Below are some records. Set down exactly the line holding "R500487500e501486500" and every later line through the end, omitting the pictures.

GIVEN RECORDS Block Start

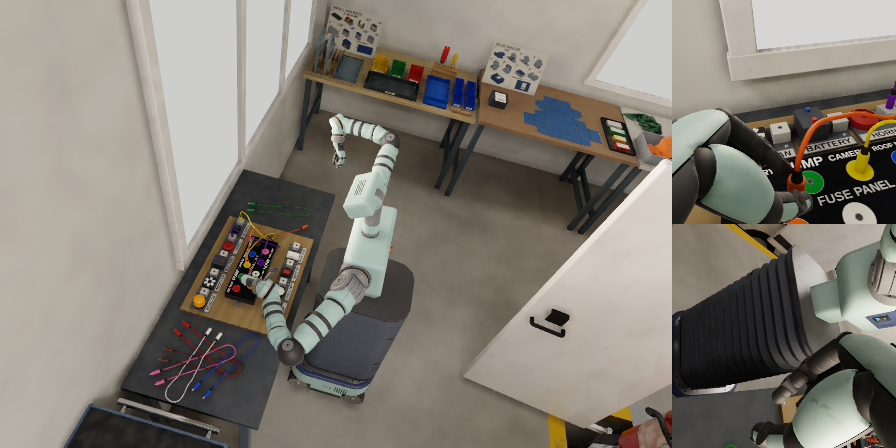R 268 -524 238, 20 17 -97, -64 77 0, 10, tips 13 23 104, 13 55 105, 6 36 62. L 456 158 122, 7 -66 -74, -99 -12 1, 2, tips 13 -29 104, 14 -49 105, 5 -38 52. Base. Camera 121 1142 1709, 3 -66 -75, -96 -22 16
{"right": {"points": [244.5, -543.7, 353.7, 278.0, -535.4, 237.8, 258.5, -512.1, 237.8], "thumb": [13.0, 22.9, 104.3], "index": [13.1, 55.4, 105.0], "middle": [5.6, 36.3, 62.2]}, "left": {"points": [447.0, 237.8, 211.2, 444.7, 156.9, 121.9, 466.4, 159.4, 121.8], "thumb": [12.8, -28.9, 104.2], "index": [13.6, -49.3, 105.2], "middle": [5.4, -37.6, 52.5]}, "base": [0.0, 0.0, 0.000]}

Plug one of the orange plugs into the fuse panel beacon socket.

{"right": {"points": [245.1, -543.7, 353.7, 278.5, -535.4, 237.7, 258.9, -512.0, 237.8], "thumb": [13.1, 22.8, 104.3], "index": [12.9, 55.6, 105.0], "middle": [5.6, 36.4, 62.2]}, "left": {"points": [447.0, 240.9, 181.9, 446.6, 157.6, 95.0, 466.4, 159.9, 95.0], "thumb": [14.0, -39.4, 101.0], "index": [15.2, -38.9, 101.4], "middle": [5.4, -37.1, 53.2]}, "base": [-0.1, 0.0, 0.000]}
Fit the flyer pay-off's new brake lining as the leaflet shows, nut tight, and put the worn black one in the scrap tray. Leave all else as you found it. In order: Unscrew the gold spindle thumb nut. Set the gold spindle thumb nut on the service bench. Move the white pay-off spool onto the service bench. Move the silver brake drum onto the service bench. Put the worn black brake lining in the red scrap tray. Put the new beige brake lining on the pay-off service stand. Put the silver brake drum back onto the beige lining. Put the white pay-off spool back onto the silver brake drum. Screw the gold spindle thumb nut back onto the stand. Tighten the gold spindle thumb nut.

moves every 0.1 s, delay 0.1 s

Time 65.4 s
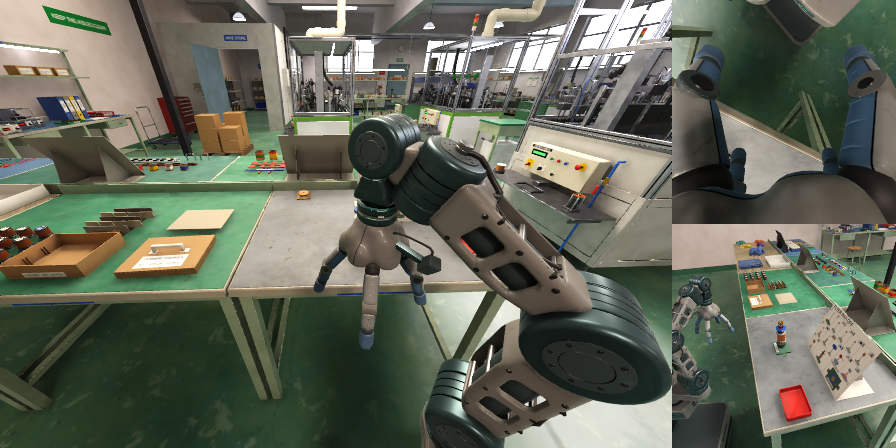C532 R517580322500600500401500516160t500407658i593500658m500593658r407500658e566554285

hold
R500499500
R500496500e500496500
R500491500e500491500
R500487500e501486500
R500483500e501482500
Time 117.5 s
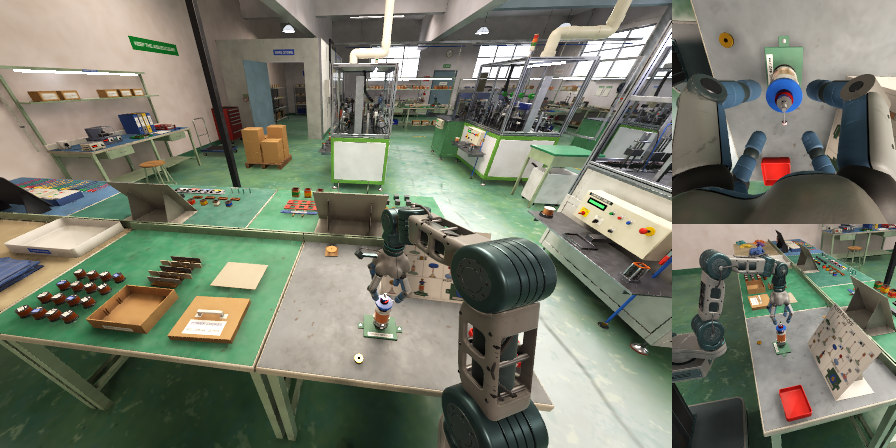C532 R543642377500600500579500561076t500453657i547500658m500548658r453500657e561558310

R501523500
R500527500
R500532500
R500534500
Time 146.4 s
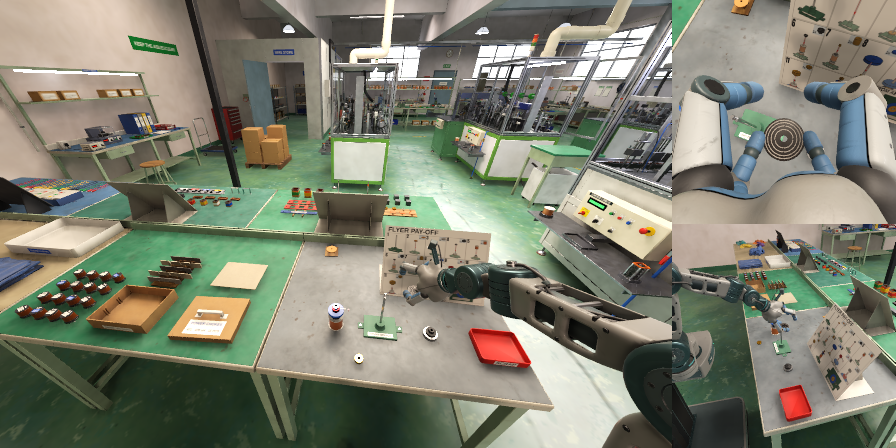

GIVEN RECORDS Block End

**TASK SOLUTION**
R500487500e501486500
R500483500e501482500
Time 117.5 s
C532 R543642377500600500579500561076t500453657i547500658m500548658r453500657e561558310

R501523500
R500527500
R500532500
R500534500
Time 146.4 s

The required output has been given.